如题:这次来个真正的多线程版本。
估计也没人看,如果有感兴趣的或者不懂的可以留言。有目前正在学爬虫的也可以交流。
import threading
import requests
from lxml import etree
import urllib
import re
from queue import Queue
path = 'D:/壁纸/python/斗图啦-多线程版本/' # 设置图片的存储路径
class Producer(threading.Thread):
headers = {
'User-Agent': "Mozilla/5.0 (Windows NT 10.0; WOW64) AppleWebKit/537.36 (KHTML, like Gecko) Chrome/55.0.2883.87 UBrowser/6.2.4098.3 Safari/537.36",
}
def __init__(self, page_queue, img_queue, *args, **kwargs):
super(Producer, self).__init__(*args, **kwargs)
self.page_queue = page_queue
self.img_queue = img_queue
# 获取每个页面的url并传递给parse_page函数
def run(self):
while True:
if self.page_queue.empty():
break
url = self.page_queue.get() # 获取最后一个url
self.parse_page(url)
# 解析每个页面
def parse_page(self, url):
response = requests.get(url, headers=self.headers)
text = response.text
html = etree.HTML(text)
imgs = html.xpath("//div[@class='page-content text-center']//img[@class!='gif']")

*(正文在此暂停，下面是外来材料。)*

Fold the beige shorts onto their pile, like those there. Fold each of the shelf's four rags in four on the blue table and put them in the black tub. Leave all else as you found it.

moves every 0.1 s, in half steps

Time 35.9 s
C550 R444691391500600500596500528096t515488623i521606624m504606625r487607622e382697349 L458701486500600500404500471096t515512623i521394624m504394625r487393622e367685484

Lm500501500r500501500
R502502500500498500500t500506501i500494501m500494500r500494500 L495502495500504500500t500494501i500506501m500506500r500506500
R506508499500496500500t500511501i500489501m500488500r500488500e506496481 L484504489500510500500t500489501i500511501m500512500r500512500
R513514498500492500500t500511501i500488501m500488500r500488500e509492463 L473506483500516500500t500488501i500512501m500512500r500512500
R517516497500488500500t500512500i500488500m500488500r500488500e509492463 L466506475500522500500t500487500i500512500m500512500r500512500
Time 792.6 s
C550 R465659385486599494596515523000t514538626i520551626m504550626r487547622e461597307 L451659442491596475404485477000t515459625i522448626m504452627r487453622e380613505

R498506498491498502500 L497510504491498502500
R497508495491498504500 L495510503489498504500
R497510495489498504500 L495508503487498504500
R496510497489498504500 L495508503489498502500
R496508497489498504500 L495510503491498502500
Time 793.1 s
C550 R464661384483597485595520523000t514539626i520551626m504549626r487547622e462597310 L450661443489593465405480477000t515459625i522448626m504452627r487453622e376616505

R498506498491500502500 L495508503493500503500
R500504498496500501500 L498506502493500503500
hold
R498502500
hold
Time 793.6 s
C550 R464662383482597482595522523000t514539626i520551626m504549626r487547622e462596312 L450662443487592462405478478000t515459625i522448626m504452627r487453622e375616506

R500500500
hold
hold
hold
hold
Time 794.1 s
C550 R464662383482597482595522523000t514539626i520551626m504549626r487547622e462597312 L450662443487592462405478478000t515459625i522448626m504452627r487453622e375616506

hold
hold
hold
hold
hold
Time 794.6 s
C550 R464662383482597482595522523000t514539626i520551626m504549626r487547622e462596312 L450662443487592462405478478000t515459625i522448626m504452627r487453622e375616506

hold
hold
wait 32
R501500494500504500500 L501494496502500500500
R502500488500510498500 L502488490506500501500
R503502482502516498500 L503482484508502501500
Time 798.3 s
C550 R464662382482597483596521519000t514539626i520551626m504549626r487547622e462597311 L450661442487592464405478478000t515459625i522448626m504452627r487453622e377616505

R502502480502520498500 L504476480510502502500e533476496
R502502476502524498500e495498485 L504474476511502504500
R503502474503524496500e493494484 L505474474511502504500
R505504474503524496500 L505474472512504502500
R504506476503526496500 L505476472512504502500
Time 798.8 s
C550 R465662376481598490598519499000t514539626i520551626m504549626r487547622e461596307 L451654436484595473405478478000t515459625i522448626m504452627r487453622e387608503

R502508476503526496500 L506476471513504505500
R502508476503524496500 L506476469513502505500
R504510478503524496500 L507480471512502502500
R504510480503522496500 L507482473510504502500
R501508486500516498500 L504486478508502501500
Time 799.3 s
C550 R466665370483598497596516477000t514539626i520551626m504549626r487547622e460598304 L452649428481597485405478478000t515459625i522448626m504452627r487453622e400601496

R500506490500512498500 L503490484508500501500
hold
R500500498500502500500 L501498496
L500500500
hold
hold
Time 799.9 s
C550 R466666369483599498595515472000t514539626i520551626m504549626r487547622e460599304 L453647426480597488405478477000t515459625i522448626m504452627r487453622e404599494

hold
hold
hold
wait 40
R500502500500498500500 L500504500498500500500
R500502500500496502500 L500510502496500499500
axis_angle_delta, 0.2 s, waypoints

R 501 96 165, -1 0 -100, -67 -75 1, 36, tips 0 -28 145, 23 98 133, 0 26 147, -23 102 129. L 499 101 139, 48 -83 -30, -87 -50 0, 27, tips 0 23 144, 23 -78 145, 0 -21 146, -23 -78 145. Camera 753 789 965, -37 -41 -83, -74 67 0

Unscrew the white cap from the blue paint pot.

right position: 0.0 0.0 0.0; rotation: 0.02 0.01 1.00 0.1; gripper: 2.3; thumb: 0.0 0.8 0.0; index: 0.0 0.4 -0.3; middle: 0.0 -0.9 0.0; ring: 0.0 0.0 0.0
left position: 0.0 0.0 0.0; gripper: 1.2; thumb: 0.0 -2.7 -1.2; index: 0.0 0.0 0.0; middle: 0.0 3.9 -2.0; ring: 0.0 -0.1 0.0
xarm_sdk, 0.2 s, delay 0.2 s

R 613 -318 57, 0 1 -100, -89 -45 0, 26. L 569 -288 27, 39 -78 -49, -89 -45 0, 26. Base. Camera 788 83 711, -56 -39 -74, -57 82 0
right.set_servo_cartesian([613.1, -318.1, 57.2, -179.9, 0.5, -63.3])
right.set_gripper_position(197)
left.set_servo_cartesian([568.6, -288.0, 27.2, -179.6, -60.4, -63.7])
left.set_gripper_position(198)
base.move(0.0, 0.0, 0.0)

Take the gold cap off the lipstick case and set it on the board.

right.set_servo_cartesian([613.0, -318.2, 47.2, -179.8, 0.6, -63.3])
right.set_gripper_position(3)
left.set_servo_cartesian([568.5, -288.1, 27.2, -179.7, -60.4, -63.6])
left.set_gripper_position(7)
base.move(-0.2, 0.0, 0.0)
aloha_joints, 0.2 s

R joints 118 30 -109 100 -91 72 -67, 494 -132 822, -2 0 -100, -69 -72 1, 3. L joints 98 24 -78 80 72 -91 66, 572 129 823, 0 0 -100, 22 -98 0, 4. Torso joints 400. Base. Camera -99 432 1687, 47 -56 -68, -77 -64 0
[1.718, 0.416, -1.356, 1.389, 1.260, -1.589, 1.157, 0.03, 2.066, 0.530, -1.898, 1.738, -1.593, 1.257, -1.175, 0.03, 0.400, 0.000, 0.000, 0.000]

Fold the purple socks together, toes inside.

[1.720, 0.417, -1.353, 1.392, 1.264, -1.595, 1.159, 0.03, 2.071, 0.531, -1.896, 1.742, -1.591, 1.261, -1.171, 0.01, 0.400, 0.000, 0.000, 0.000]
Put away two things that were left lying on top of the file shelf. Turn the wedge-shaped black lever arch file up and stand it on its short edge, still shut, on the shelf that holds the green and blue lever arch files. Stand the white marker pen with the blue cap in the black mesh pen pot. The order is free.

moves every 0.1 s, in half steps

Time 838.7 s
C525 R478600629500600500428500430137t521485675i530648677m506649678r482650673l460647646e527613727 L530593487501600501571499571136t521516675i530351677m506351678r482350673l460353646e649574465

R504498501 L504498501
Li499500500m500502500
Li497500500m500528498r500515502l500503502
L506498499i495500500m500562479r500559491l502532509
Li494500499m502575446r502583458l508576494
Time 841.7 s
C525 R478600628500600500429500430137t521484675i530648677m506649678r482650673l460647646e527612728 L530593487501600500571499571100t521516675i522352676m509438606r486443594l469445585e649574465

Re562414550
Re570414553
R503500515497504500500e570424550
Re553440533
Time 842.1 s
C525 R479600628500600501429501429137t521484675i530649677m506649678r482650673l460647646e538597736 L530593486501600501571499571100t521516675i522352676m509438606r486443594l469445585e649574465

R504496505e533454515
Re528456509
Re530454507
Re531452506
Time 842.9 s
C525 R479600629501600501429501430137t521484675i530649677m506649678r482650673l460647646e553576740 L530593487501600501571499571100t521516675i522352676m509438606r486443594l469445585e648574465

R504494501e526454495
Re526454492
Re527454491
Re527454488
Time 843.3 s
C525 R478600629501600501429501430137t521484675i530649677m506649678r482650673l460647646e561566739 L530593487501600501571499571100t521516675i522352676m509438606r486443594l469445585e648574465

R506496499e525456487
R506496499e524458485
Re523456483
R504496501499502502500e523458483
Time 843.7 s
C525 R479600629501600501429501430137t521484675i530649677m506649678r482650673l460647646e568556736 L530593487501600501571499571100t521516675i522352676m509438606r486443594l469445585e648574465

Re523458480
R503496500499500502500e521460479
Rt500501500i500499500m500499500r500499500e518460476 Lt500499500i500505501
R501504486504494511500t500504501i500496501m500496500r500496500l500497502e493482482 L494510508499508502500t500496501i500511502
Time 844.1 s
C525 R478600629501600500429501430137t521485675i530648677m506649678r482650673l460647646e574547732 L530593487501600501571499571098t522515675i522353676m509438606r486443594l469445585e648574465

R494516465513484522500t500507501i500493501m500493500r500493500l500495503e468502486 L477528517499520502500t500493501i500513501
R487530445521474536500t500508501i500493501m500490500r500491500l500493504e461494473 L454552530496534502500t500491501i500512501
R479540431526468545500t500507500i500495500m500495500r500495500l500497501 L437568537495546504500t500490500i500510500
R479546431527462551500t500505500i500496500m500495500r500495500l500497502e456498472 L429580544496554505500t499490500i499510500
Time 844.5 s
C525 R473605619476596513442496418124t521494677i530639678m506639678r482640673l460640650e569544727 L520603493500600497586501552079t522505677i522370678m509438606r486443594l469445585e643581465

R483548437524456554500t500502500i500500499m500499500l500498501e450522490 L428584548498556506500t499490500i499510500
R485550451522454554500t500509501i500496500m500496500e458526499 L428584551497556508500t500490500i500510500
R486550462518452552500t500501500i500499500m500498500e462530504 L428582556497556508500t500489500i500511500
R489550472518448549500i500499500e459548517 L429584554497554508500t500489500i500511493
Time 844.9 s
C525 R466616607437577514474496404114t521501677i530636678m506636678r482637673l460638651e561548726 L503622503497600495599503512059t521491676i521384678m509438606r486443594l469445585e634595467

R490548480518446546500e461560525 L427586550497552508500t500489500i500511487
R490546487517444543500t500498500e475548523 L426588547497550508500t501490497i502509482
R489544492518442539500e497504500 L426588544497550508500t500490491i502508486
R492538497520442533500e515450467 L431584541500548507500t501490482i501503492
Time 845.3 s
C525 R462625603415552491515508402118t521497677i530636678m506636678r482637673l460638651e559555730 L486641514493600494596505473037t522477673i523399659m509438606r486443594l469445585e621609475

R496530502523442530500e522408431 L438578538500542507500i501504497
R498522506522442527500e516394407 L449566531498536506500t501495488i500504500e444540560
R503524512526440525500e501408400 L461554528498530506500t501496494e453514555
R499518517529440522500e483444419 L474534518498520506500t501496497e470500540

# 获取每个页面所有图片的下载链接和名字,并存入图片信息队列img_queue中
for img in imgs:
img_url = img.get('data-original') # get函数可以获取到标签中的属性
alt = img.get('alt')
alt = re.sub(r'[\??\.。\d!!/::=<>|"]', '', alt)
self.img_queue.put((img_url, alt)) # 将每张图片的url添加到队列中
class Consumer(threading.Thread):
def __init__(self, page_queue, img_queue, *args, **kwargs):
super(Consumer, self).__init__(*args, **kwargs)
self.page_queue = page_queue
self.img_queue = img_queue
# 从图片信息队列中获取下载链接和名字,并下载
def run(self):
while True:
if self.page_queue.empty() and self.img_queue.empty():
break
img_url, alt = self.img_queue.get() # 获取每个图片的链接
urllib.request.urlretrieve(img_url, path + alt + '.jpg') # 下载图片到本地并定义图片名
print('图片"%s"下载成功' % alt)
def main():
page_queue = Queue(1000) # 生成线程安全的队列
img_queue = Queue(10000)
for x in range(1, 10):
url = "https://www.doutula.com/photo/list/?page=%d" % x
page_queue.put(url) # 将链接添加到队列中
for x in range(5):
t = Producer(page_queue, img_queue)
t.start()
for x in range(5):
t = Consumer(page_queue, img_queue)
t.start()
if __name__ == '__main__':
main()